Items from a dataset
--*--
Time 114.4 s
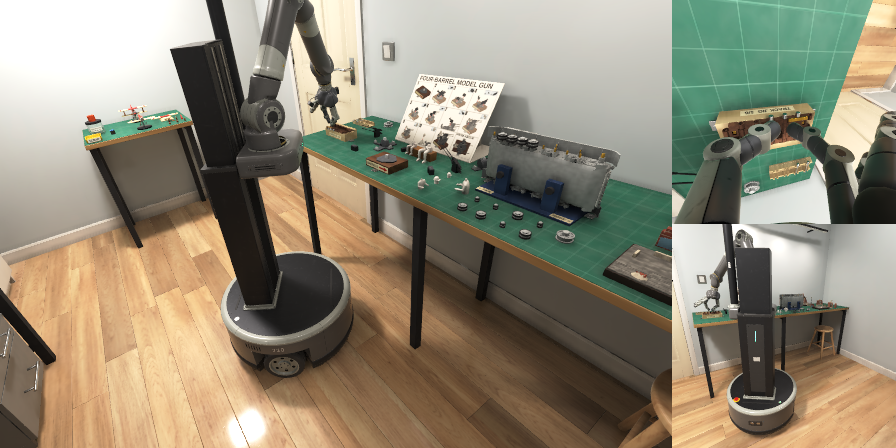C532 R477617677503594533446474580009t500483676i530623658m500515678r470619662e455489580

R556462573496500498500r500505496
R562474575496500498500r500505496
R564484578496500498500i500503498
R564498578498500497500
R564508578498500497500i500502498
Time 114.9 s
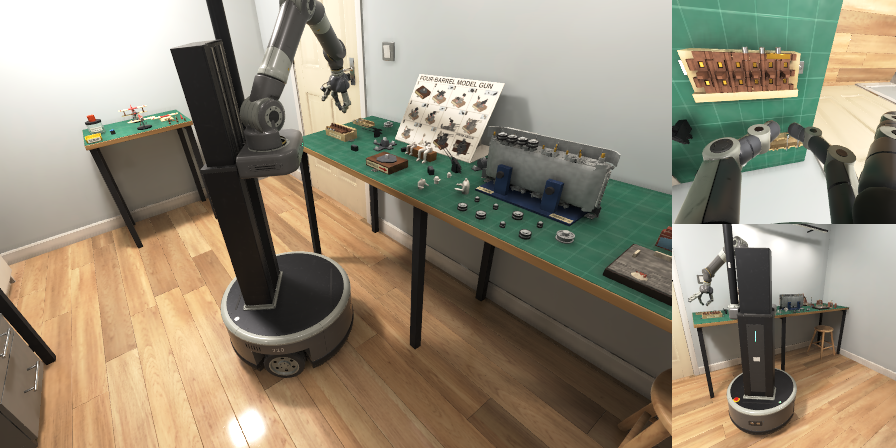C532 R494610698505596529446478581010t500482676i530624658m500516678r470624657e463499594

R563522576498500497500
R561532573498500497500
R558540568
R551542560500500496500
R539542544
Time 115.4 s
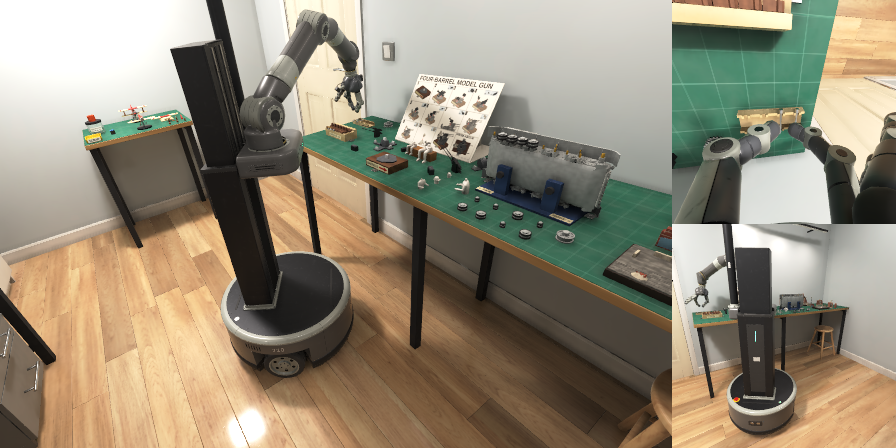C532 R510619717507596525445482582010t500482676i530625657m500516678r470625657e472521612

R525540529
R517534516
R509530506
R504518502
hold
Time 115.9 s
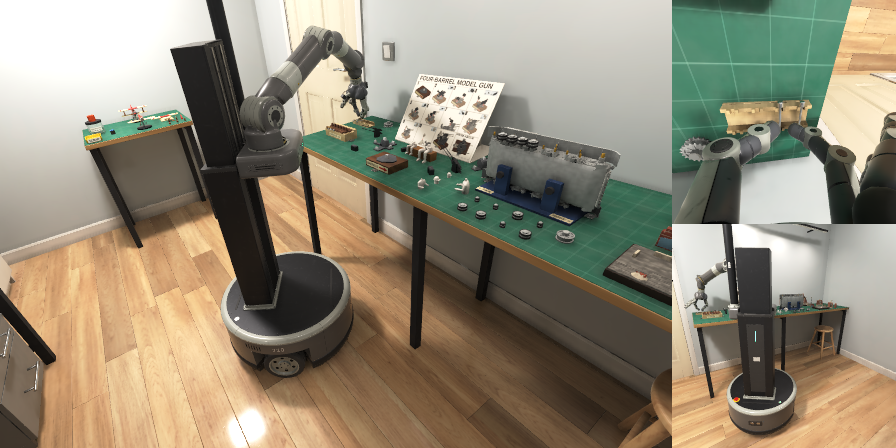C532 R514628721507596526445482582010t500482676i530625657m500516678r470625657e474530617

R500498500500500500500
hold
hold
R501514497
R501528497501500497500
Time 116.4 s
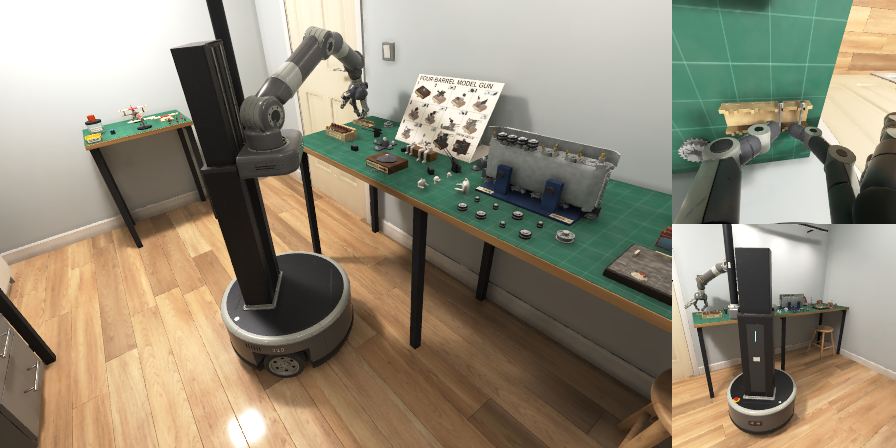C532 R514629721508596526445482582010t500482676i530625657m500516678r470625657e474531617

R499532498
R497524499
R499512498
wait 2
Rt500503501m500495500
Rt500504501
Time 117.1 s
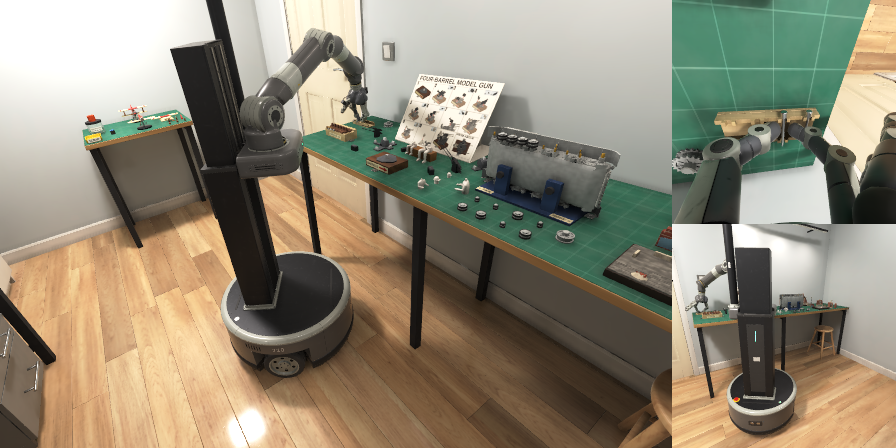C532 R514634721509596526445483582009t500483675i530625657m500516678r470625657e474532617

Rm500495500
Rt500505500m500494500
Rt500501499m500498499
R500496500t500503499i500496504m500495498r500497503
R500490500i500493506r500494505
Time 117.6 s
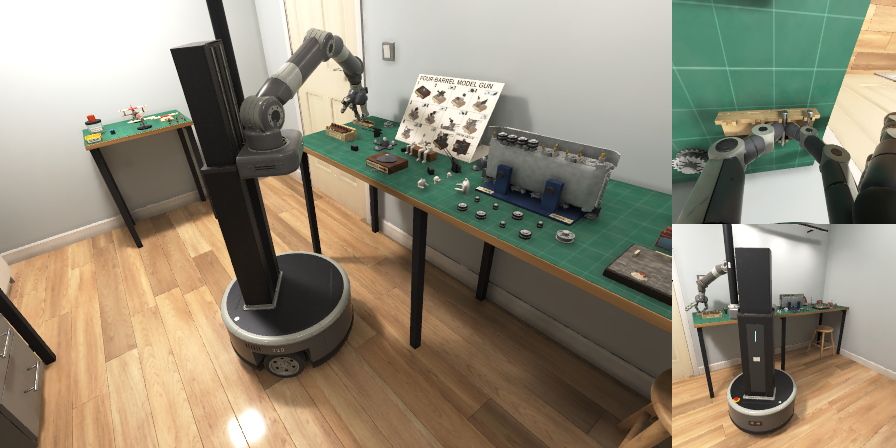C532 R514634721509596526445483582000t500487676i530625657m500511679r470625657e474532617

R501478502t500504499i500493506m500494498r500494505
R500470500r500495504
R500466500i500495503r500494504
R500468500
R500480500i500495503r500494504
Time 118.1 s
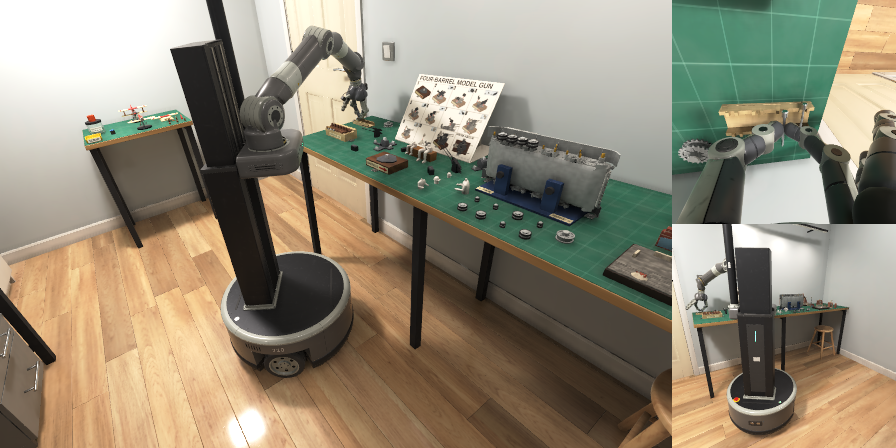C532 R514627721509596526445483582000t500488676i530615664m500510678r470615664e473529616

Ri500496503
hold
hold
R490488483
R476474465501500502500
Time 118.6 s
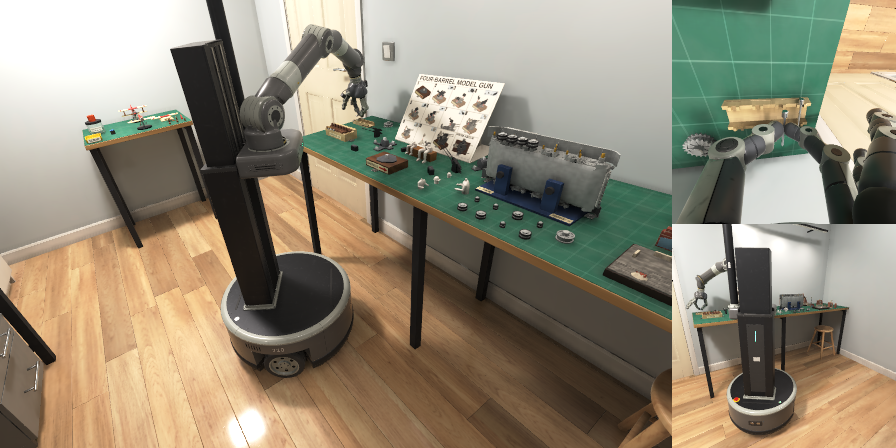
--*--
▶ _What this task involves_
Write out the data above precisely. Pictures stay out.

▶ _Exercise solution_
Time 114.4 s
C532 R477617677503594533446474580009t500483676i530623658m500515678r470619662e455489580

R556462573496500498500r500505496
R562474575496500498500r500505496
R564484578496500498500i500503498
R564498578498500497500
R564508578498500497500i500502498
Time 114.9 s
C532 R494610698505596529446478581010t500482676i530624658m500516678r470624657e463499594

R563522576498500497500
R561532573498500497500
R558540568
R551542560500500496500
R539542544
Time 115.4 s
C532 R510619717507596525445482582010t500482676i530625657m500516678r470625657e472521612

R525540529
R517534516
R509530506
R504518502
hold
Time 115.9 s
C532 R514628721507596526445482582010t500482676i530625657m500516678r470625657e474530617

R500498500500500500500
hold
hold
R501514497
R501528497501500497500
Time 116.4 s
C532 R514629721508596526445482582010t500482676i530625657m500516678r470625657e474531617

R499532498
R497524499
R499512498
wait 2
Rt500503501m500495500
Rt500504501
Time 117.1 s
C532 R514634721509596526445483582009t500483675i530625657m500516678r470625657e474532617

Rm500495500
Rt500505500m500494500
Rt500501499m500498499
R500496500t500503499i500496504m500495498r500497503
R500490500i500493506r500494505
Time 117.6 s
C532 R514634721509596526445483582000t500487676i530625657m500511679r470625657e474532617

R501478502t500504499i500493506m500494498r500494505
R500470500r500495504
R500466500i500495503r500494504
R500468500
R500480500i500495503r500494504
Time 118.1 s
C532 R514627721509596526445483582000t500488676i530615664m500510678r470615664e473529616

Ri500496503
hold
hold
R490488483
R476474465501500502500
Time 118.6 s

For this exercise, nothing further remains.